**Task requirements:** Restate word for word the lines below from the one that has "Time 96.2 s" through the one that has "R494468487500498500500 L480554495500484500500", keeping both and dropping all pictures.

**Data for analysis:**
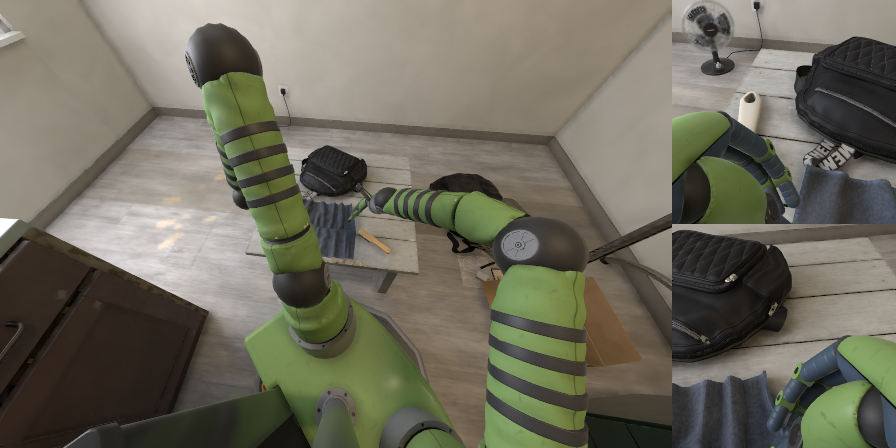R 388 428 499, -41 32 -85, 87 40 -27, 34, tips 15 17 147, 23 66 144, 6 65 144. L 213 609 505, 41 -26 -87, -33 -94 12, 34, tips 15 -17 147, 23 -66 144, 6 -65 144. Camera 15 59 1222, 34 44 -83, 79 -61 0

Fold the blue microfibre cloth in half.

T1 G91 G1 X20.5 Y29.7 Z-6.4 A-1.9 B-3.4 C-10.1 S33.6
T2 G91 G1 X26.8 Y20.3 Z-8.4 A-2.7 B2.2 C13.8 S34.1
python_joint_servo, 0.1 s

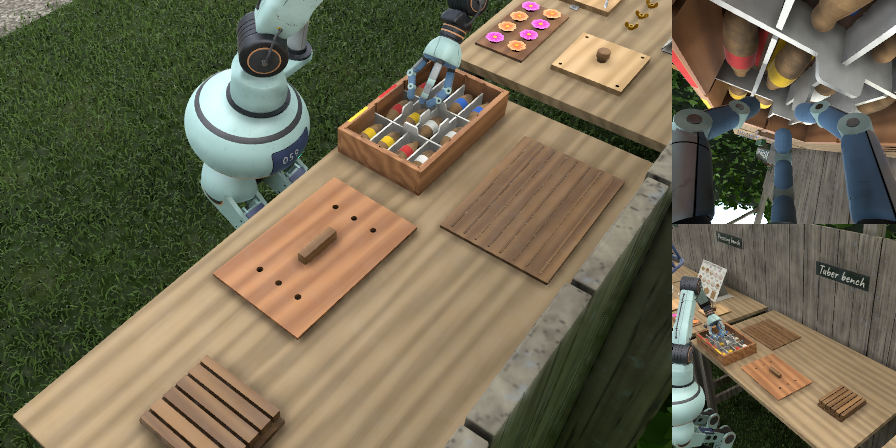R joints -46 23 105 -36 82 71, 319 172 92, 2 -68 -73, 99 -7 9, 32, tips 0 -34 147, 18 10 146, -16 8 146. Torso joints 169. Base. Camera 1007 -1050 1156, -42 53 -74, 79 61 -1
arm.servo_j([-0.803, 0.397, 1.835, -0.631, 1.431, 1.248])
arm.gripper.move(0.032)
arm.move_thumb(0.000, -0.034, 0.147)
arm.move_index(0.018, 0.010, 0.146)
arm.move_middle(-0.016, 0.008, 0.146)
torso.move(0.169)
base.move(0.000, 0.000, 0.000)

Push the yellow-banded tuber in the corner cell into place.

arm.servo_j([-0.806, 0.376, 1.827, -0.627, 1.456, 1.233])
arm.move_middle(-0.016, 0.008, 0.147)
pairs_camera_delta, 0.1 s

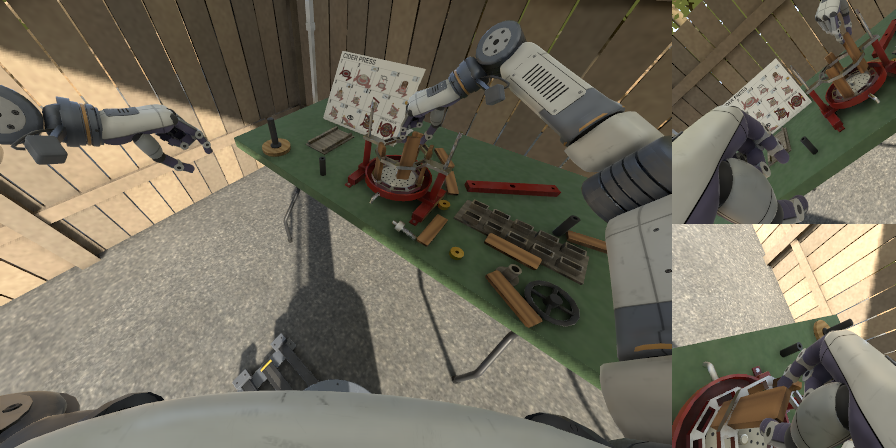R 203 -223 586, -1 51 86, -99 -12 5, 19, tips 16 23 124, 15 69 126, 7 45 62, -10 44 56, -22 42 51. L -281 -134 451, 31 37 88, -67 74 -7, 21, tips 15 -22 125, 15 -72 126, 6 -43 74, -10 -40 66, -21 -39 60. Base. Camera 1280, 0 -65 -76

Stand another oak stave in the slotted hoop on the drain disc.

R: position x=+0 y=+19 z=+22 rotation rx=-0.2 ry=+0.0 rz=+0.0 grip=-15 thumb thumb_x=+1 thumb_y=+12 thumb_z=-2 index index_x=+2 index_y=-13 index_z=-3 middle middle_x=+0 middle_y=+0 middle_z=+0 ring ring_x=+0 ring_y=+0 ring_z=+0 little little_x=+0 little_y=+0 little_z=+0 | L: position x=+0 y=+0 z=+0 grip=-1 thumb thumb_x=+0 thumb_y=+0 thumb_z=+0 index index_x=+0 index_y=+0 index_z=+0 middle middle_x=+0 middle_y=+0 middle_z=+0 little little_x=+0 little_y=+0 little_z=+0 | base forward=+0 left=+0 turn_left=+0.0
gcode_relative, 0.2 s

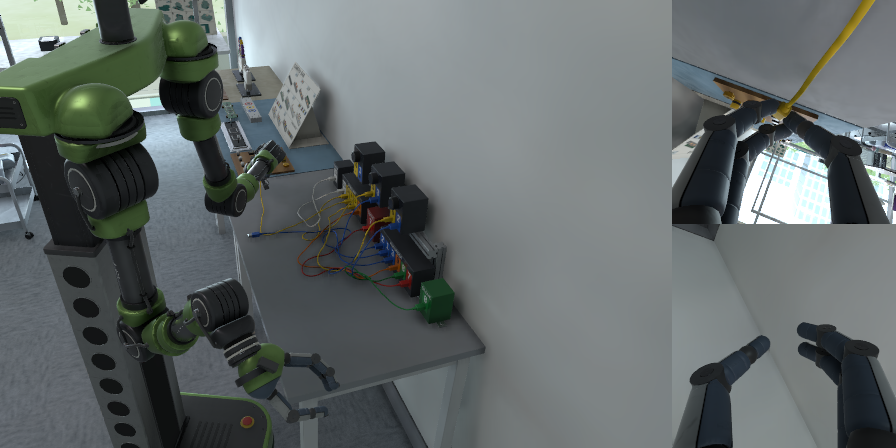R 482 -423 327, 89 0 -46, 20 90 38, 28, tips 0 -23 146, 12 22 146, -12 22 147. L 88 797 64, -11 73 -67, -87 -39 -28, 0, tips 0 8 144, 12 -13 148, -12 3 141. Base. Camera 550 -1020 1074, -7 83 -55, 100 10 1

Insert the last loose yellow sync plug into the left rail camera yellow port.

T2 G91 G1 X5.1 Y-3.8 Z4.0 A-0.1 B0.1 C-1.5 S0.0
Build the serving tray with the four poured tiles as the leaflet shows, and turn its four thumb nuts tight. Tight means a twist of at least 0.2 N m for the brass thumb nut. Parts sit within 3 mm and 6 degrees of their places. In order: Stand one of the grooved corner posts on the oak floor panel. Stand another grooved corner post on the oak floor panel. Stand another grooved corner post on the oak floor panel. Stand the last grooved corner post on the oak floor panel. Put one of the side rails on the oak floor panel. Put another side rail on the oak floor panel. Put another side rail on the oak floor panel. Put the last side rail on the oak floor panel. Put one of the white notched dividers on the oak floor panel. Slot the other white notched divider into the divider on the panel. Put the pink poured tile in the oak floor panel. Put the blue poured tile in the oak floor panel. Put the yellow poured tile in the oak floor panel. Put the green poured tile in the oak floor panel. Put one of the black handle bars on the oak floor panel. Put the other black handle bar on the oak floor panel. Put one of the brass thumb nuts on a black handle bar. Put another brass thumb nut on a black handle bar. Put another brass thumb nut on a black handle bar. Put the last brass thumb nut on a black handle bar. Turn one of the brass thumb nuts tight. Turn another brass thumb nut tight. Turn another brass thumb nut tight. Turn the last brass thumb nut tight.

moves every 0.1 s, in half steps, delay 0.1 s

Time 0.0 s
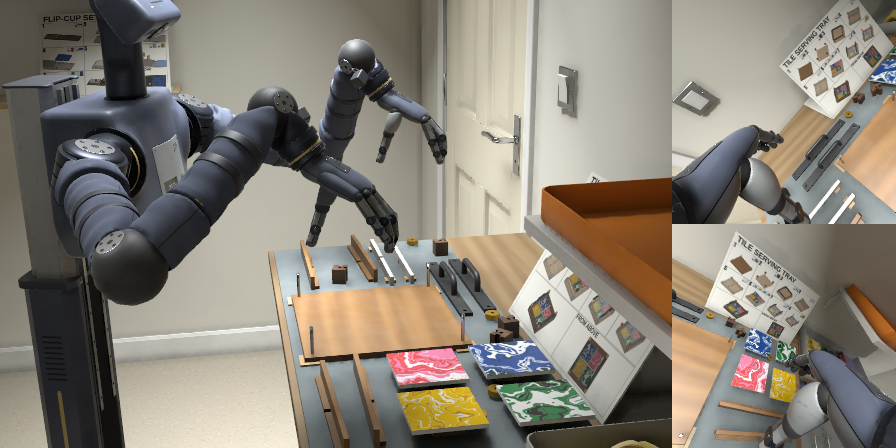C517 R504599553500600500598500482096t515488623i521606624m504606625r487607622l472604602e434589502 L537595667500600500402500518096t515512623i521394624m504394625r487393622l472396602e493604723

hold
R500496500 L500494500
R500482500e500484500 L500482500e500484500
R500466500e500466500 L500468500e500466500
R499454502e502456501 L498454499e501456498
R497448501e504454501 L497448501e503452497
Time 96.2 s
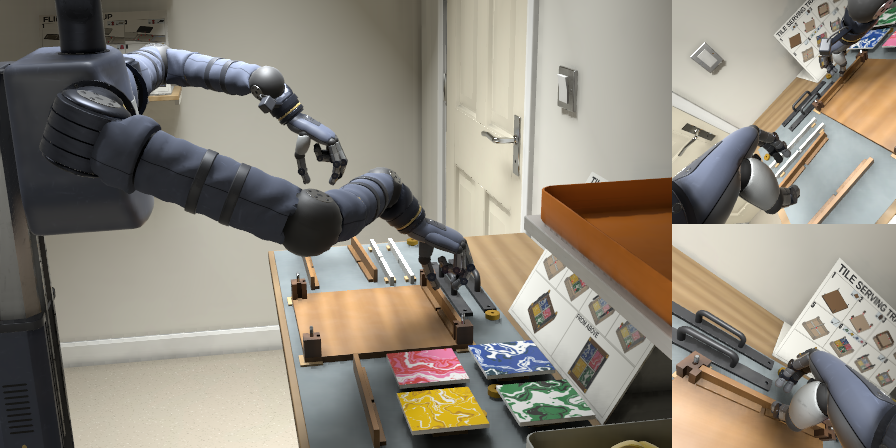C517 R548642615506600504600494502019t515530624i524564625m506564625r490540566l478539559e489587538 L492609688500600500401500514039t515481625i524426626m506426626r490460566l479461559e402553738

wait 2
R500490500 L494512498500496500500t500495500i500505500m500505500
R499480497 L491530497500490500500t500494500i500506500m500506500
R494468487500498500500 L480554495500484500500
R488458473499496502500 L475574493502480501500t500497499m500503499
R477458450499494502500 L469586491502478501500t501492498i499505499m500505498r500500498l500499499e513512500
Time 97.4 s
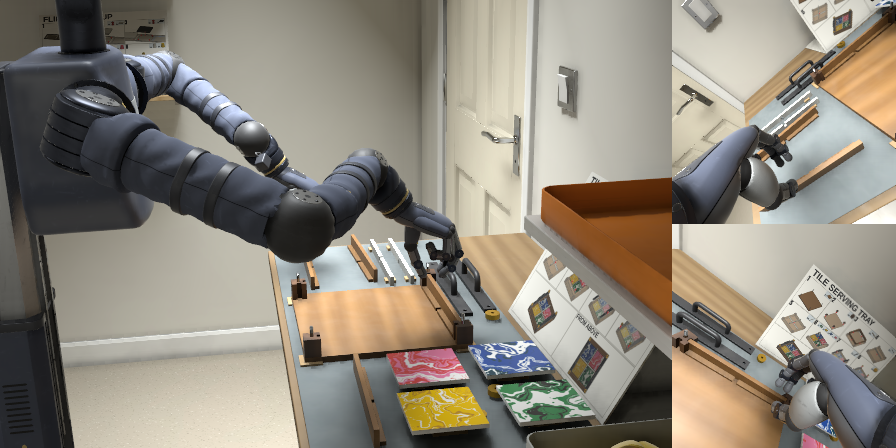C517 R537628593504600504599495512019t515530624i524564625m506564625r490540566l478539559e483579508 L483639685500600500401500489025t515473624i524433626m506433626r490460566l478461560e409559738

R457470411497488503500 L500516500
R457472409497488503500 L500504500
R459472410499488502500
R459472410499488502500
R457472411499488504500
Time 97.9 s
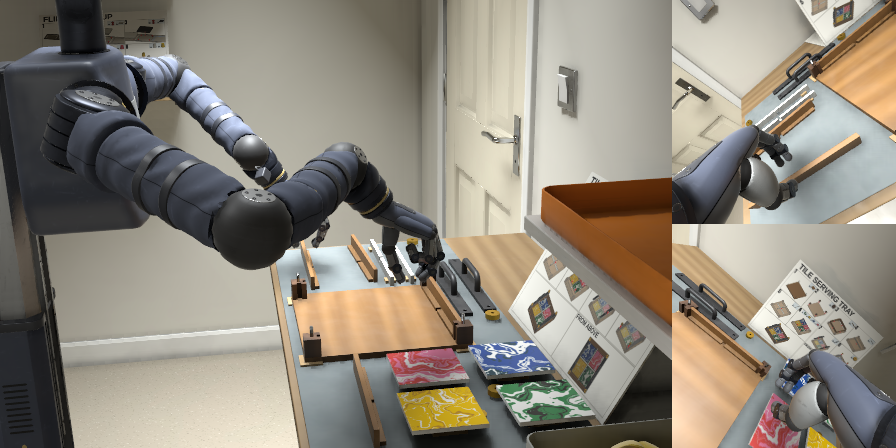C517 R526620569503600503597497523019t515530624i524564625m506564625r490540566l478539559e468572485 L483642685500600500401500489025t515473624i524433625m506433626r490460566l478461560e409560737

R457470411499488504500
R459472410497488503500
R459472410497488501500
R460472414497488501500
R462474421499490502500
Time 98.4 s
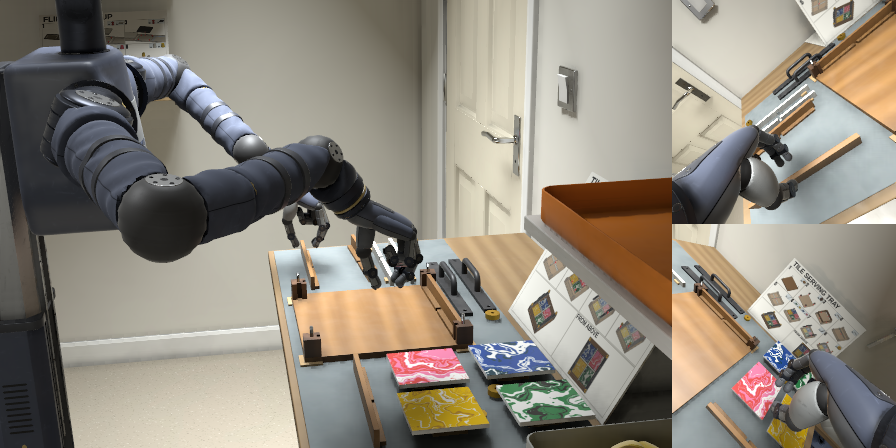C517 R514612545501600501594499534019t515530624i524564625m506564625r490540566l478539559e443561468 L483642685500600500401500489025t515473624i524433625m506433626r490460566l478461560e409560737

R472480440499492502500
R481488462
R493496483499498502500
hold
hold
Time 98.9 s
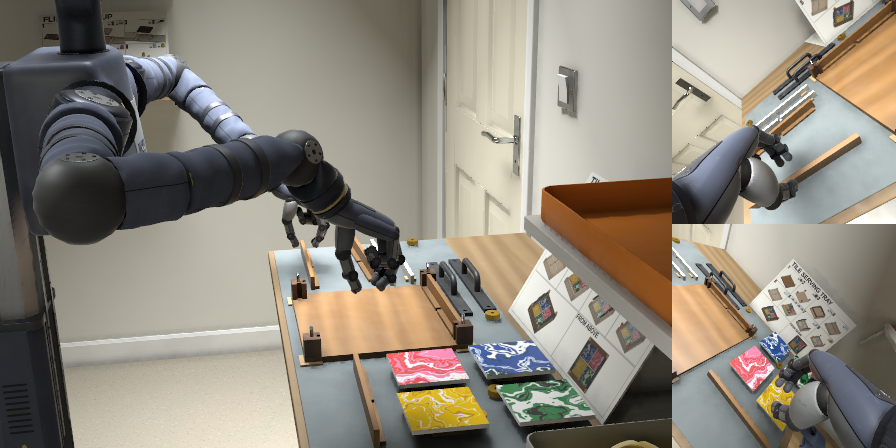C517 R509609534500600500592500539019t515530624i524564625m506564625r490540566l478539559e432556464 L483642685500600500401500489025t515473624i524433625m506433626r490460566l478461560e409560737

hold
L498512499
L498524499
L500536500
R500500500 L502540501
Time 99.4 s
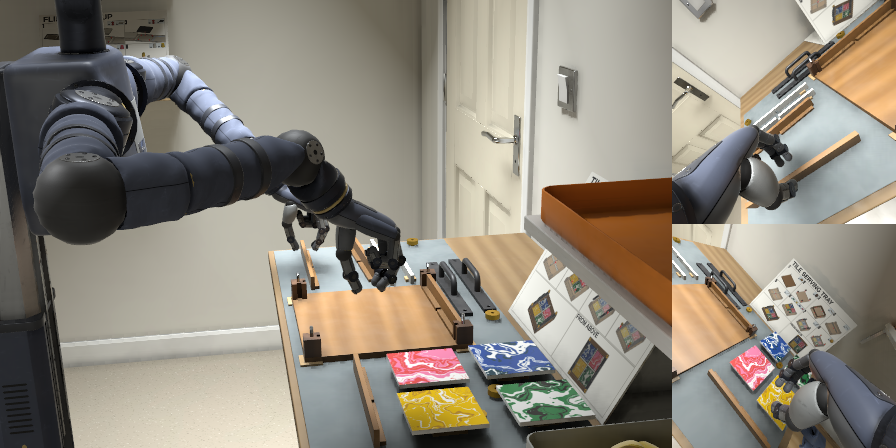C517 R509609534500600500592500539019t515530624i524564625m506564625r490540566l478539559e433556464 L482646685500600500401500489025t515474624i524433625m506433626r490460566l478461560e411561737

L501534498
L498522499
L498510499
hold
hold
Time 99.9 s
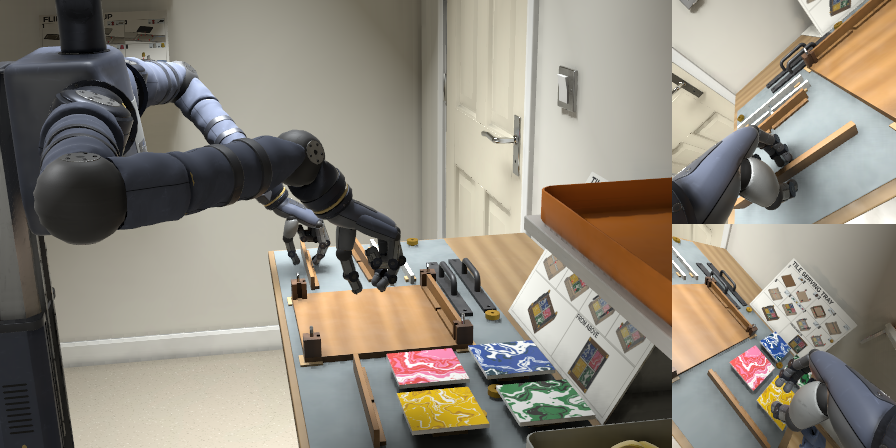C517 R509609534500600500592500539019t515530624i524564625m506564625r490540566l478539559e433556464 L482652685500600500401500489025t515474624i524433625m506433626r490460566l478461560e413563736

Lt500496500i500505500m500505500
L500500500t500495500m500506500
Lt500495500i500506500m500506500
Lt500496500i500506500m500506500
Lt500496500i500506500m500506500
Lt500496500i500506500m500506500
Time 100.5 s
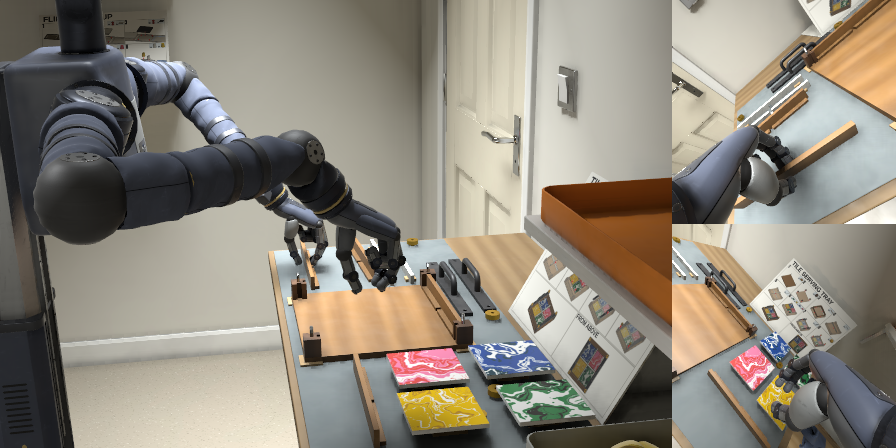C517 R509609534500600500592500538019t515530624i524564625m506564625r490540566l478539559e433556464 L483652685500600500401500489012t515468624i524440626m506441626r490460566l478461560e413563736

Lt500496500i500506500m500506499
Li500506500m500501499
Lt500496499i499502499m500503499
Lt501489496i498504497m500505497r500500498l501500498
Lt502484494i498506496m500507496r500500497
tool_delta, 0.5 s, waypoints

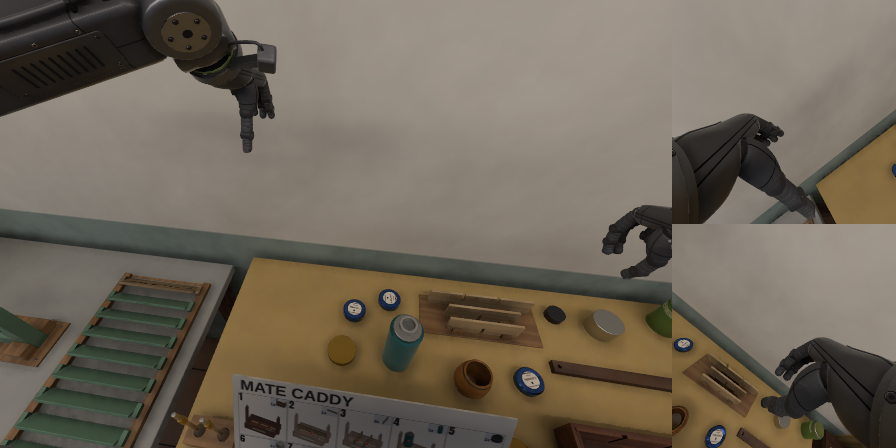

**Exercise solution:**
Time 96.2 s
C517 R548642615506600504600494502019t515530624i524564625m506564625r490540566l478539559e489587538 L492609688500600500401500514039t515481625i524426626m506426626r490460566l479461559e402553738

wait 2
R500490500 L494512498500496500500t500495500i500505500m500505500
R499480497 L491530497500490500500t500494500i500506500m500506500
R494468487500498500500 L480554495500484500500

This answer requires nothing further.